Breast cancer is a plague that affects 1 in 8 women all around the world, regardless of race, age or health condition, but this month we get up close and personal with the loved ones of those affected. Part 2 of our breast cancer awareness series sees us interviewing a gentleman, Redza Zainal, whose wife is undergoing treatment.
We can only assume that even good men struggle with their commitment of ‘for better or for worse’, especially when they get the news that their wives have breast cancer. For Redza, former flourishing videographer and documentarist for History Channel Asia, everything was worth giving up for his wife.
What was the first thing that crossed your mind when you found out that Fara had breast cancer?
“There were a lot of questions. What would happen to her? What would happen to me? What would happen to my work, our finances, and so on and so forth. It was very hard for me to focus and accept that she had cancer. I knew about cancer, obviously, but not in-depth. I don’t know emotions, sensitivities … so when I found out, we had discussed about what to do, and about hospital issues. At the time, we were at a very bad spot financially. We didn’t have a lot of options. On top of that, as I did not understand the disease and the character of breast cancer victims, I became very defensive and was in denial. When she told me she was in pain, I had often asked her to 'relax lah', not knowing how to deal with it.”
What were initial trips to the hospital like?

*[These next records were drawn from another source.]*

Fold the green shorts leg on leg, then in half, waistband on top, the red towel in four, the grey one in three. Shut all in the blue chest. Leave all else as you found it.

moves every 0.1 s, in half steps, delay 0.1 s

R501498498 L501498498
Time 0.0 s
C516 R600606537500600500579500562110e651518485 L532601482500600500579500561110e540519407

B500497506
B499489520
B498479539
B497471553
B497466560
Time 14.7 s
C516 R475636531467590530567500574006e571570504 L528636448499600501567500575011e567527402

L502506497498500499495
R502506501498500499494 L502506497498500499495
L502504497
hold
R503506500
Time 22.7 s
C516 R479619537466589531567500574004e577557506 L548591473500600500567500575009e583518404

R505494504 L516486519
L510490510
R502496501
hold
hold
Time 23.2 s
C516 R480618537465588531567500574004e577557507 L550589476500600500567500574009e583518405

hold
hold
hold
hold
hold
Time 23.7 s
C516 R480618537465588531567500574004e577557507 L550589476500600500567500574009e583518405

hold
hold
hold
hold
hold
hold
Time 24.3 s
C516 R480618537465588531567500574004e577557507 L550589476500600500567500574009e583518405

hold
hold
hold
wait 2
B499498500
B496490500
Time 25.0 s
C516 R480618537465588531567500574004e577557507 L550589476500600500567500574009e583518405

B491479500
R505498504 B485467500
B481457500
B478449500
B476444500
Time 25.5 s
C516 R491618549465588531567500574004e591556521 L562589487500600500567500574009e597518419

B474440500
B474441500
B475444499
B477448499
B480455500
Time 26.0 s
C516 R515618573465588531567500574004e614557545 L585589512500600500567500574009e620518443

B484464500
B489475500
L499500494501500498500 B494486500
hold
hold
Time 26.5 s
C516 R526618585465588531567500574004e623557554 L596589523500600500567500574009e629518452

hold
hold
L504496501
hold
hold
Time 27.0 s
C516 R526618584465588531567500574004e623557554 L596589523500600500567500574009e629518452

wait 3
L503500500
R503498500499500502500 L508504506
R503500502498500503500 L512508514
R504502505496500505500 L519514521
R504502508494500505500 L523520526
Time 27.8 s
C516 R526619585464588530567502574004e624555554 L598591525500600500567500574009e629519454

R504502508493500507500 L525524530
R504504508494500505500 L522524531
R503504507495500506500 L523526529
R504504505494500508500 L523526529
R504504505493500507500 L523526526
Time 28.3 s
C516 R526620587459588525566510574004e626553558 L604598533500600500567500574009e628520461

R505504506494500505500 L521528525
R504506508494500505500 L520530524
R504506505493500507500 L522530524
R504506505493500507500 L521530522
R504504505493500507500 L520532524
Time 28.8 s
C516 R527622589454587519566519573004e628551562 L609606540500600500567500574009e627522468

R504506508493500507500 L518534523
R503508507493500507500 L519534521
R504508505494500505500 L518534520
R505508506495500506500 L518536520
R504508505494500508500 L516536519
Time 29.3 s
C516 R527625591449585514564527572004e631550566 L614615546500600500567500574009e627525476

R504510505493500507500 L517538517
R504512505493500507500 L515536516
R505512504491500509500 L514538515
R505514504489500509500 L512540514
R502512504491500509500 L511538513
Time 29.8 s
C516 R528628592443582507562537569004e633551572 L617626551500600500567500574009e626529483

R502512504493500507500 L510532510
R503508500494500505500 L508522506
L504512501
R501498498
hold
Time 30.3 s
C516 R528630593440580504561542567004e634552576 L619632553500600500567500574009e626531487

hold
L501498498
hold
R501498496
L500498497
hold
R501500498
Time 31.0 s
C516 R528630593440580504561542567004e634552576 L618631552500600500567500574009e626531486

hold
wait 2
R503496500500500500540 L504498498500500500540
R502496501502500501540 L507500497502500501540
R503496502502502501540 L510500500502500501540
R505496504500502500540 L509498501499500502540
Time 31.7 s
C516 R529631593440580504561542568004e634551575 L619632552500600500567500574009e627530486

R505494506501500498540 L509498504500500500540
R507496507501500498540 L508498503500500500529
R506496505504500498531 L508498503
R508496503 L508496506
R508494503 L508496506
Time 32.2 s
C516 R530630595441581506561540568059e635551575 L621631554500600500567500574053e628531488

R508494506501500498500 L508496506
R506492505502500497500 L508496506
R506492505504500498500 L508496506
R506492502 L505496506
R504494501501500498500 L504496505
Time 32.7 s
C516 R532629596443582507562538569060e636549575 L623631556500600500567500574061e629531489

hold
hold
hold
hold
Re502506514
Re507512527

“She came home from the hospital one time crying, she was so scared of what the doctor had just told her about the multiple processes which involved cutting and such, and I was confounded. She had not wanted to go for chemotherapy, because it had seemed so daunting. I tried to convinced her to go, and that was the source of our many fights. Out of rage, I remember telling her, ‘everybody dies, so just go to the hospital’. But in the end, I listened to her, asked her what she wanted to do – which was other alternatives in the beginning, such as traditional herbal medicine. That went on for two years, where I let her do whatever she wanted. After many failures, I put my foot down and decided it was time for us to go to the hospital.”
How did you cope all this while?
“I browsed a lot of books and the Internet – not about treatments initially, but about the behaviour of cancer patients so that I know how to cope better. I can’t tell her about treatments as I am not qualified. The only thing I knew was to give her moral and emotional support and protect her from things that could potentially hurt and influence her – especially from people around us. They try to help and advise but that might just do more damage than good. I didn’t want her to be frustrated and demoralised. I became her shield. People want to help, yes, they have good intentions but they don’t know her the way I do. I also think Fara is a fighter – one day at a time – that makes me strong. If my wife wasn’t fighting back, I would probably have given up earlier as well.”
“There were a lot of questions. What would happen to her? What would happen to me? What would happen to my work, our finances, and so on and so forth. It was very hard for me to focus and accept that she had cancer."